III) Don't return any pokes to the person who poked you if you dont find them attractive. You'll just be leading them on. It's not cool to break unnecessary hearts.
IV) Straight men don't poke other men. It is never appropriate. End of story.
V) DONT OVER-POKE! If you're poking more out of routine than to display real affections, you're poking too much. Limiting the frequency with which you poke helps retain the value of a single poke.
VI) If your poking is becoming too frequent, you need to have sex already. Once you've been poking back and forth for a few days, it becomes time to take the poking from the internet to the bedroom...or shower, kitchen, main lounge, attic, museum, airplane, fast-food restaurant bathroom, Chuck-E-Cheese's ball-pit, etc.
VII) Be careful when you decide to hide your pokes. Hiding a poke is the same thing as a rejection, and you don't want to send the wrong message to someone you might be interested in. If you are attracted to a person but don't want to be bothered with constantly poking back and forth, just leave the poke up there, it doesn't bite.
VIII) Poke wars are retarded (see #6). The process of poking isn't fun. You're just clicking a friggin' button. The sex that comes afterwards is the fun part. Two people competing over who "gets poked last" or who "pokes the other the most" or whatever is the most ridiculous concept I've ever heard. It's like two people sitting across from each other saying "I want to have sex" back and forth but with neither of them actually doing anything. They poked you, you poked them. Now stop the poking, and go have sex.
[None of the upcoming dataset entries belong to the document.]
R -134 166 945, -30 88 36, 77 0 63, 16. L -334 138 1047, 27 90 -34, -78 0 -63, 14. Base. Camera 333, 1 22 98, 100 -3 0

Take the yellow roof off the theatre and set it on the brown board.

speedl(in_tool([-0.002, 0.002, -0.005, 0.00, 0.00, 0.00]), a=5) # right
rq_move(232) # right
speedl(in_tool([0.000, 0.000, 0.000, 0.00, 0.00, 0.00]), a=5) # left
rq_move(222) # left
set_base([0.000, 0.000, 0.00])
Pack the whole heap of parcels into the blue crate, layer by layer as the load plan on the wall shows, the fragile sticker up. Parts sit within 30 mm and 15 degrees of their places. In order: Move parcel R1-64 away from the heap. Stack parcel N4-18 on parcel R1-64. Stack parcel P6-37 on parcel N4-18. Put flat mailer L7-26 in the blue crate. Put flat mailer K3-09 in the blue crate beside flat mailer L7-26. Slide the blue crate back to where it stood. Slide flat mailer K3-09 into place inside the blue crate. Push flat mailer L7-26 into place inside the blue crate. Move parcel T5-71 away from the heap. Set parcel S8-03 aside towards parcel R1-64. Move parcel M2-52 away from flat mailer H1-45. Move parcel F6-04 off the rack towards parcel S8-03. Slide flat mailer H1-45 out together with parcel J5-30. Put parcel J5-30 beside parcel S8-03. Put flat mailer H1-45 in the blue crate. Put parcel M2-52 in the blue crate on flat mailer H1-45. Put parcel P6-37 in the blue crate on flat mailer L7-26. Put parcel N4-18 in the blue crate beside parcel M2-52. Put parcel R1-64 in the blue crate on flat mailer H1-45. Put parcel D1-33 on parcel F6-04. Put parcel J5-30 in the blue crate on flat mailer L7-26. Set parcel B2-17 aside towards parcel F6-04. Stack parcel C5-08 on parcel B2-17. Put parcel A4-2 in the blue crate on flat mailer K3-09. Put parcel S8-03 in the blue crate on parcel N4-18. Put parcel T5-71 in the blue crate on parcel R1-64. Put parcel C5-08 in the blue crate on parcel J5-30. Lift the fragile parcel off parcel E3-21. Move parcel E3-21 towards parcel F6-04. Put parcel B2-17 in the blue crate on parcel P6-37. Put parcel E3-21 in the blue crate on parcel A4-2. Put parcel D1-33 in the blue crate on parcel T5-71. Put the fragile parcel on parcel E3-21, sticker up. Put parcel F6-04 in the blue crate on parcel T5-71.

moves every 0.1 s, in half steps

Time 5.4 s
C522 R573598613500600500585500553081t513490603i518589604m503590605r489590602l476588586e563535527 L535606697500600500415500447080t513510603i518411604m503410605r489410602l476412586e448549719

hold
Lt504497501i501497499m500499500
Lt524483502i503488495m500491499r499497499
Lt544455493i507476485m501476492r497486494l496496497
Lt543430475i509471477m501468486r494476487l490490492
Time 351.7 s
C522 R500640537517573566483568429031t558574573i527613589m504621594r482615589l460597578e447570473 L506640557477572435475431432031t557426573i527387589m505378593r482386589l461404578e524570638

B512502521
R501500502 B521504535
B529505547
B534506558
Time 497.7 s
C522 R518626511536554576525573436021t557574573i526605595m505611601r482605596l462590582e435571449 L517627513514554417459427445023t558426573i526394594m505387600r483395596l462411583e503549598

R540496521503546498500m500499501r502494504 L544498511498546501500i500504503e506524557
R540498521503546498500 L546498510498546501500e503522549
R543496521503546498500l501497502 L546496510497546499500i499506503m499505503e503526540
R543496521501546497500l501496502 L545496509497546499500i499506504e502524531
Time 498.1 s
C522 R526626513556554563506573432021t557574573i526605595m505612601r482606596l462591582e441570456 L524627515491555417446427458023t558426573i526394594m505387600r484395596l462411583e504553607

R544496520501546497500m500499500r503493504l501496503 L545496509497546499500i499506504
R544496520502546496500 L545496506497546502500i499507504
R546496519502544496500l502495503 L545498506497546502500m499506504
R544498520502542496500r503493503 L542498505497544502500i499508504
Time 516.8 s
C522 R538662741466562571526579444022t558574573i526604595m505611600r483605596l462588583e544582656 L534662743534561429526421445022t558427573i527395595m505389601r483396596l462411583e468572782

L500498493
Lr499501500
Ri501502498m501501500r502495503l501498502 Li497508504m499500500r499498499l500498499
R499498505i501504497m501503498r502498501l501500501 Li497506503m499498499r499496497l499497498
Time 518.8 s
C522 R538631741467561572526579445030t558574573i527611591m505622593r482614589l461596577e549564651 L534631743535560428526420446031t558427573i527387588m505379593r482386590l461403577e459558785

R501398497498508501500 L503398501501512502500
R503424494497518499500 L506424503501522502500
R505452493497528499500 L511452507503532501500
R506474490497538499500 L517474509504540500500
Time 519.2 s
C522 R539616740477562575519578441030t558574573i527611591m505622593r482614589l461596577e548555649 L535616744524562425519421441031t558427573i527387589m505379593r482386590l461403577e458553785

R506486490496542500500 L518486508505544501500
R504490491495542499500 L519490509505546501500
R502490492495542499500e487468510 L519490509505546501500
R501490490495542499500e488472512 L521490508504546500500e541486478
IX) If you like being an elusive, hard-to-get poke, don't give it up too soon! Sometimes, witholding that poke for a few days can intensify the relationship. Or, if you like subtly letting others know you're angry, take a long time to return their pokes, or hide their pokes altogether. Internet poking is as mental, as real poking is physical.
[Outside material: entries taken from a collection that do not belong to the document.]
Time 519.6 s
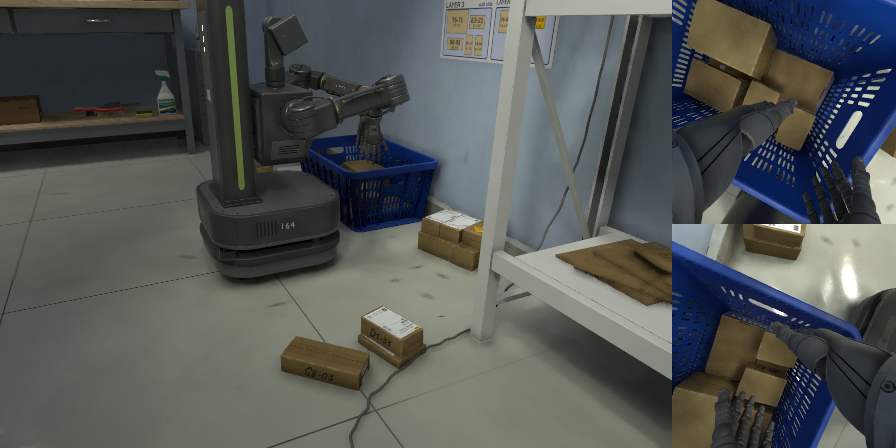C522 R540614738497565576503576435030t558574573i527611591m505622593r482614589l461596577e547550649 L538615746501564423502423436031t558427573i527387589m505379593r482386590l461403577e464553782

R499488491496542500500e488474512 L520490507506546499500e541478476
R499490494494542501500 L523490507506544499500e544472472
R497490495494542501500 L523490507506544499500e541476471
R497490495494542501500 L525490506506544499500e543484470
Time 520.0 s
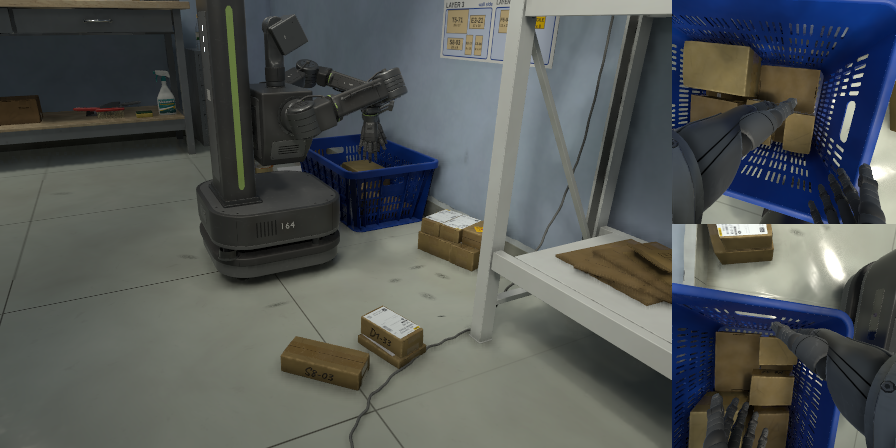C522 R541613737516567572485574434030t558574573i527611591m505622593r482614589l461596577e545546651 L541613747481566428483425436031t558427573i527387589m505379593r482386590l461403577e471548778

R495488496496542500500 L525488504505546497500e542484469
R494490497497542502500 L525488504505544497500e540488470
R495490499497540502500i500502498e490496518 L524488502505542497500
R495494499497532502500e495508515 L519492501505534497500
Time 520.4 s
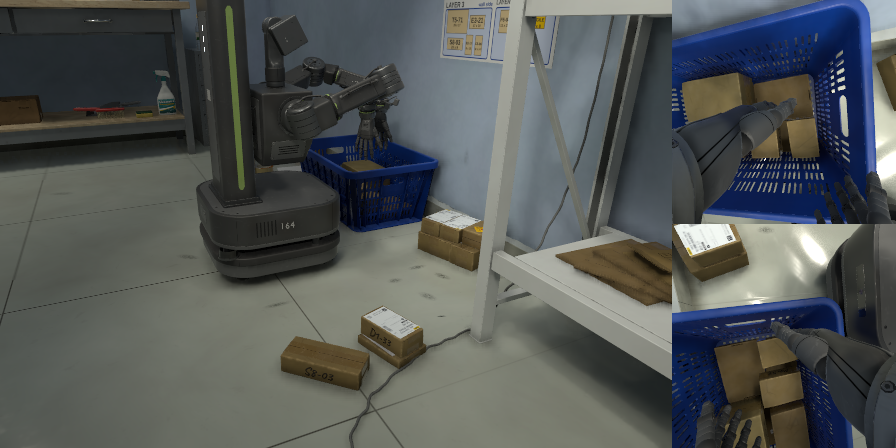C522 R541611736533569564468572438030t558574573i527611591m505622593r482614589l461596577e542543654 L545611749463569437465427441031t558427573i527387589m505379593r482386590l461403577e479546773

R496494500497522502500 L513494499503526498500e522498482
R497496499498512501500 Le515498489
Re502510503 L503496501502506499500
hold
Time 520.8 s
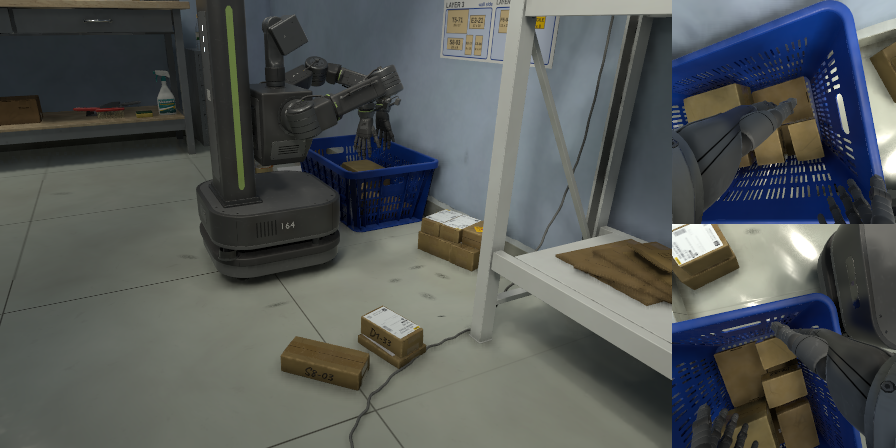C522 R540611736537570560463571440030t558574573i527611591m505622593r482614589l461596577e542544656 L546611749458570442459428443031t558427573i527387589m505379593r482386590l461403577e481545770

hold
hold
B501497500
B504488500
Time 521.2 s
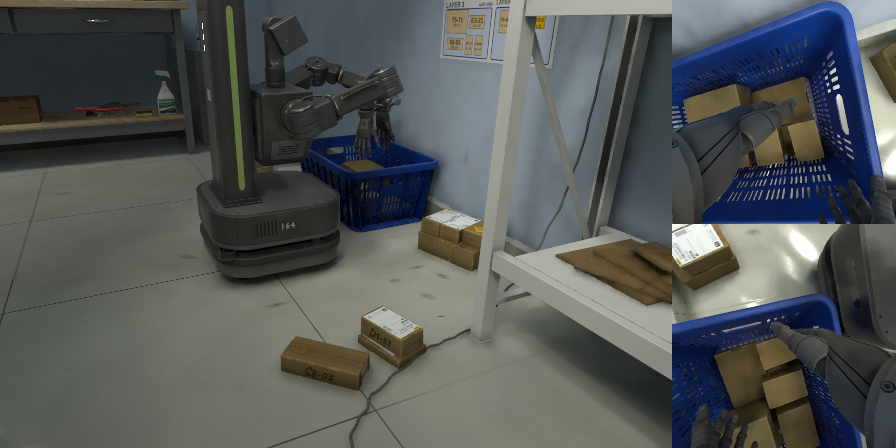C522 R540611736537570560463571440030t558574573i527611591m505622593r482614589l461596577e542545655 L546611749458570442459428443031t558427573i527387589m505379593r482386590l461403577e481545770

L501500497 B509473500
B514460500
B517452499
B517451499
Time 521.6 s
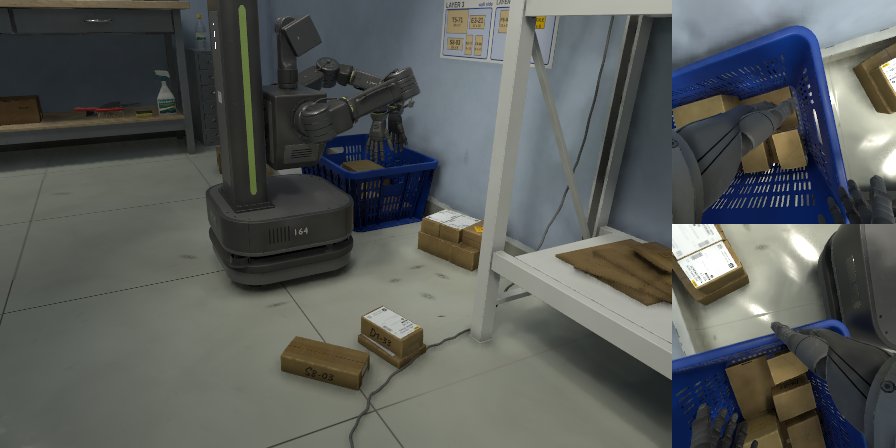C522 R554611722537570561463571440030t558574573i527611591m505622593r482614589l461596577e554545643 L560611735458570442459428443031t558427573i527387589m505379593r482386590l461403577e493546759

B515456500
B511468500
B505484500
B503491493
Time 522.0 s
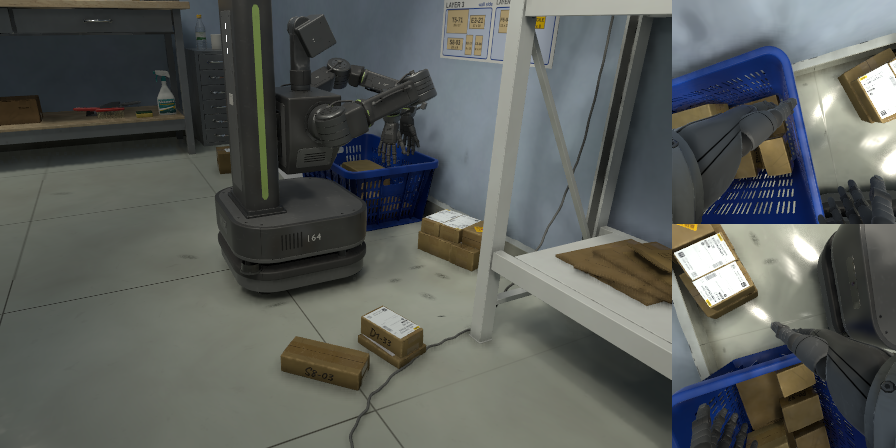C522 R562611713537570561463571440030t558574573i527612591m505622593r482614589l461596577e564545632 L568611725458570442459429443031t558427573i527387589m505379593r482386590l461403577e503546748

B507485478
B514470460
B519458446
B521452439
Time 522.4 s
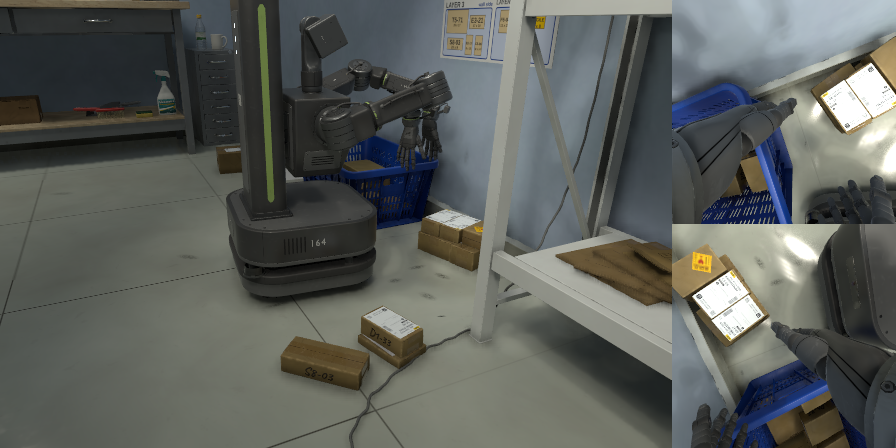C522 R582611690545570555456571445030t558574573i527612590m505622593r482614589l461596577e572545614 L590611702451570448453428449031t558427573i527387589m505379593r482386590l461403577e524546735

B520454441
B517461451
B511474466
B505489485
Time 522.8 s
X) The last, but certainly not the least important Commandment: PRACTICING SAFER POKING.
It was already stated in the First Commandment that it's wrong to poke those you dont know that you only have physical attractions for, however, creeps are out there, and it happens nonetheless. DON'T POKE PEOPLE YOU DONT KNOW. You never know who that mysterious person poking you is. You never know who they've poked, or even if they were safe pokers themselves. Unsafe poking can lead to stalker-esque relationships, both in and out of Facebook. And you never know who might give you a virus (be it spyware or herpes). Neither of us want that. Two ways to poke safer are: to completely abstain from poking (this is the only 100% safe, religiously appropriate way), and to only poke people you know. Also, putting up sexy, cute, or marginally attractive profile pictures that non-friends can see might lead to unwanted poking. Be wary...and slutty/hoish at your own risk. I recommend neutral profile pictures of puppies, flowers, or famous athletes. Doing anything else might attract attention and end disasterously!
Adieu!
1 comment:
Aw, it wasn't so bad. Any night with Kilkenny is a good night.
We doing it again next year, rite, batty boy?